OPSD Compresses What RLVR Teaches: A Post-RL Compaction Stage for Reasoning Models
Researchers demonstrate that On-Policy Self-Distillation (OPSD) functions primarily as a compression mechanism rather than a correction tool for thinking-enabled mathematical reasoning models. They propose a revised training pipeline (SFT → RLVR → OPSD) that leverages OPSD's strengths in shortening responses while preserving accuracy on correct outputs.
This research addresses a critical limitation in post-training methodologies for advanced reasoning models.
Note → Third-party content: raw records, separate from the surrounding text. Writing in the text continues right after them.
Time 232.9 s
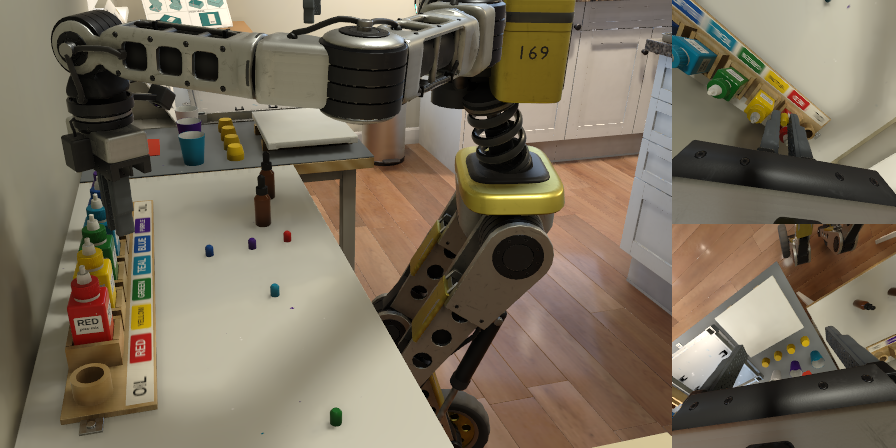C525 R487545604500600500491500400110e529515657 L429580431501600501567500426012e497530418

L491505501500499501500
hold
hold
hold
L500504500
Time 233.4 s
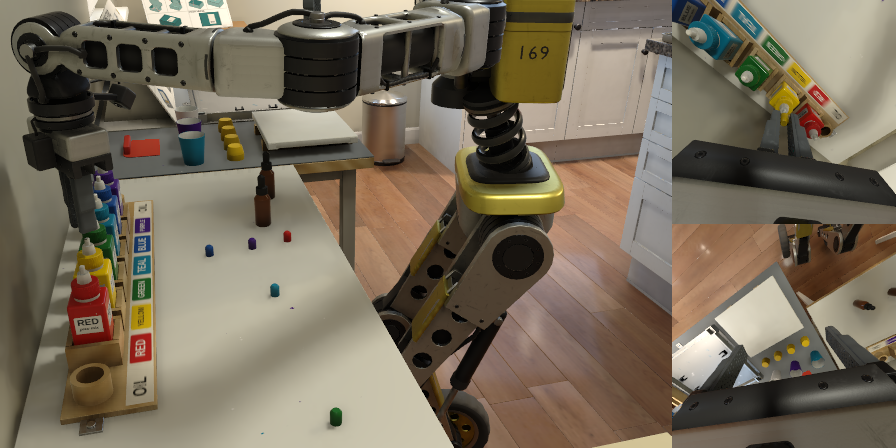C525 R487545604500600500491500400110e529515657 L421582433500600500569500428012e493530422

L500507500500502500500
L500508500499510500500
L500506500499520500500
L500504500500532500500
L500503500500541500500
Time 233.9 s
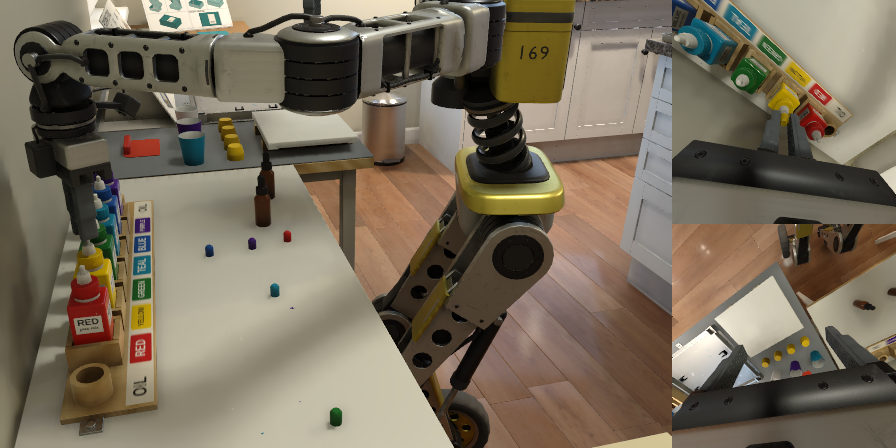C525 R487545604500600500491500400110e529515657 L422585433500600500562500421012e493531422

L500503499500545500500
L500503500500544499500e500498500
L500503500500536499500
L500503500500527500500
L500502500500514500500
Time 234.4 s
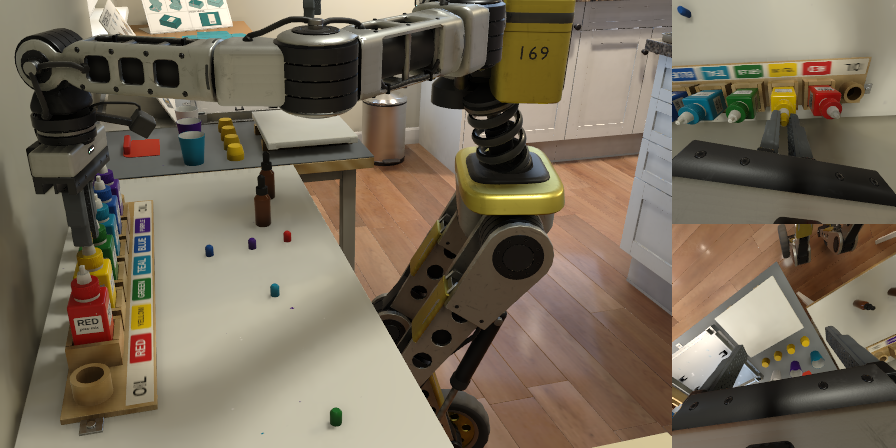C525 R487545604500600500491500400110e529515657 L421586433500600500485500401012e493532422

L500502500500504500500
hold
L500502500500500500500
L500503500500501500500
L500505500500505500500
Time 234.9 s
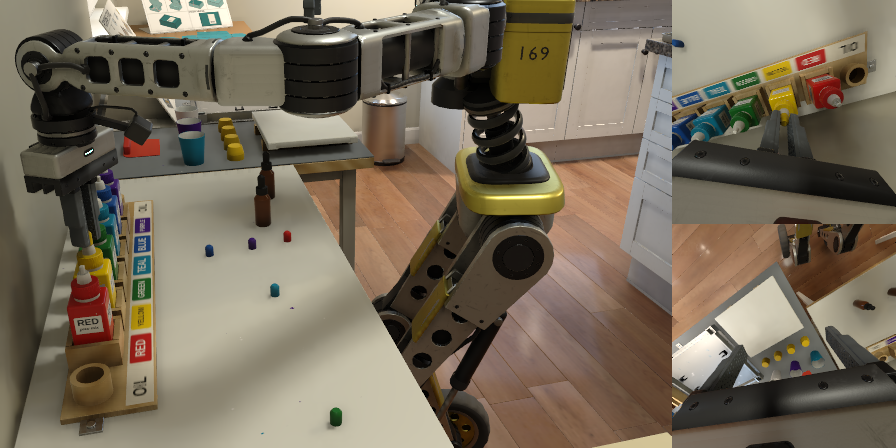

While OPSD was promoted as an improvement over reinforcement learning with verifiable rewards, empirical evidence revealed performance degradation in complex mathematical reasoning tasks—a finding that prompted deeper investigation into why the technique underperforms in this domain.
The breakthrough comes from isolating OPSD's dual mechanisms through controlled experiments. By applying the distillation process separately to correct and incorrect reasoning traces, the researchers identified that OPSD excels at identifying redundancy and compressing verbose outputs, but struggles to generate superior alternatives when correcting flawed reasoning. This distinction matters because thinking-enabled models produce substantially longer token sequences, where the probability of finding meaningful alternatives diminishes compared to shorter, simpler outputs.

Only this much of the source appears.